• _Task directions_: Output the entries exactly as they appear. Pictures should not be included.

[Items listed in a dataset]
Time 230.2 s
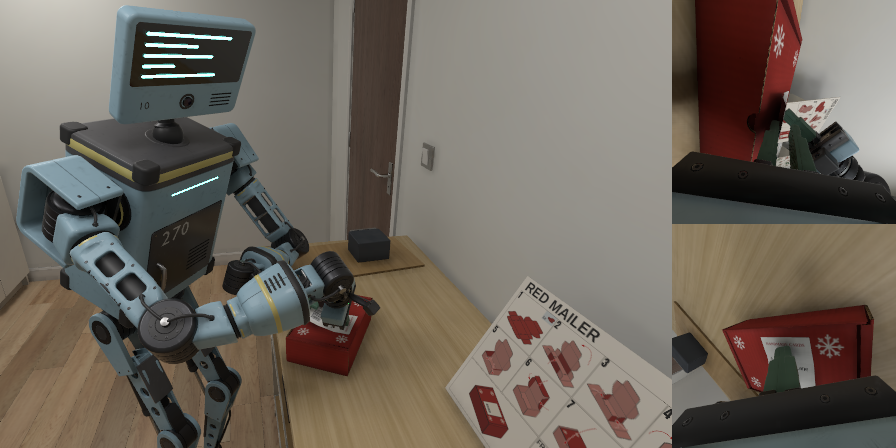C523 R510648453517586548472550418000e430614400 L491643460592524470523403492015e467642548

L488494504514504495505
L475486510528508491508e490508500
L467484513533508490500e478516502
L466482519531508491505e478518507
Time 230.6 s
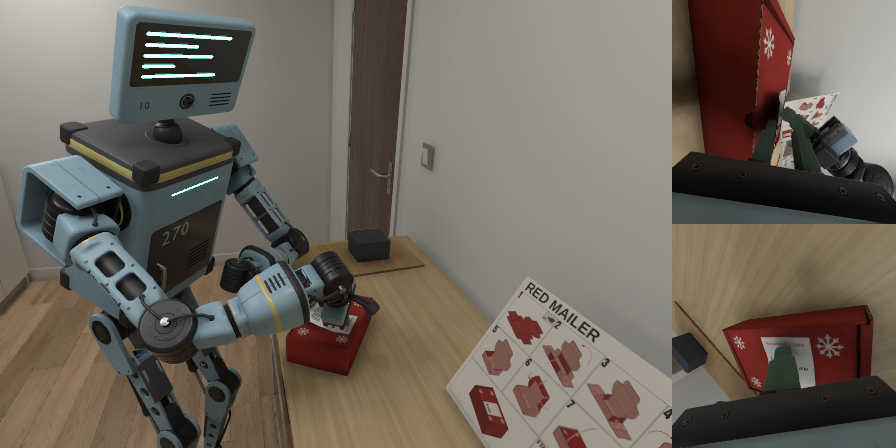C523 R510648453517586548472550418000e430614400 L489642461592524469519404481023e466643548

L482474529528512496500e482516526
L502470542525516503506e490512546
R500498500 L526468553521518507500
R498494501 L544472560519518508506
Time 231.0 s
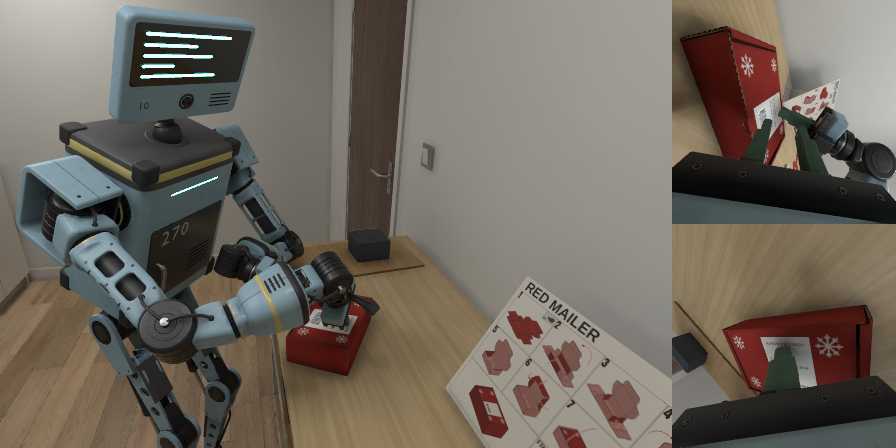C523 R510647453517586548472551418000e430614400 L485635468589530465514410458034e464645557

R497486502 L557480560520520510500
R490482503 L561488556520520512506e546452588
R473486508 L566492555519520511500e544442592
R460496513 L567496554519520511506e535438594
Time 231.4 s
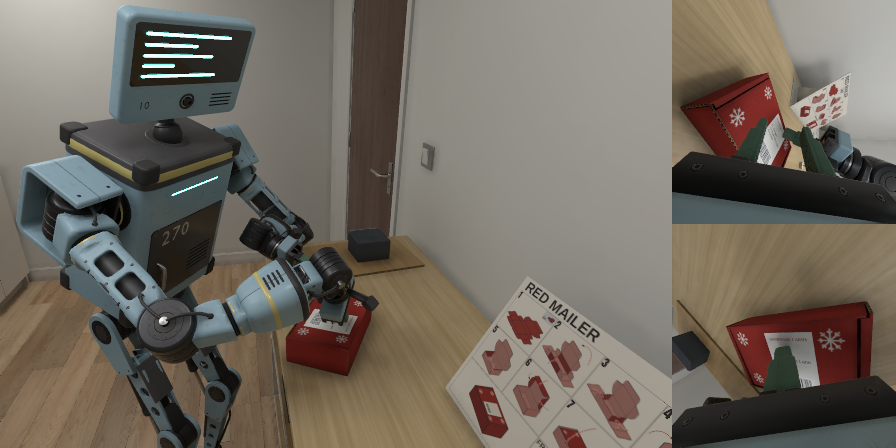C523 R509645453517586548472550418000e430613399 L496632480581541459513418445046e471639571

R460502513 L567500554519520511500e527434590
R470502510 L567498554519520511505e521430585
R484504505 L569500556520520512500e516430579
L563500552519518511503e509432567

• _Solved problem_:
Time 230.2 s
C523 R510648453517586548472550418000e430614400 L491643460592524470523403492015e467642548

L488494504514504495505
L475486510528508491508e490508500
L467484513533508490500e478516502
L466482519531508491505e478518507
Time 230.6 s
C523 R510648453517586548472550418000e430614400 L489642461592524469519404481023e466643548

L482474529528512496500e482516526
L502470542525516503506e490512546
R500498500 L526468553521518507500
R498494501 L544472560519518508506
Time 231.0 s
C523 R510647453517586548472551418000e430614400 L485635468589530465514410458034e464645557

R497486502 L557480560520520510500
R490482503 L561488556520520512506e546452588
R473486508 L566492555519520511500e544442592
R460496513 L567496554519520511506e535438594
Time 231.4 s
C523 R509645453517586548472550418000e430613399 L496632480581541459513418445046e471639571

R460502513 L567500554519520511500e527434590
R470502510 L567498554519520511505e521430585
R484504505 L569500556520520512500e516430579
L563500552519518511503e509432567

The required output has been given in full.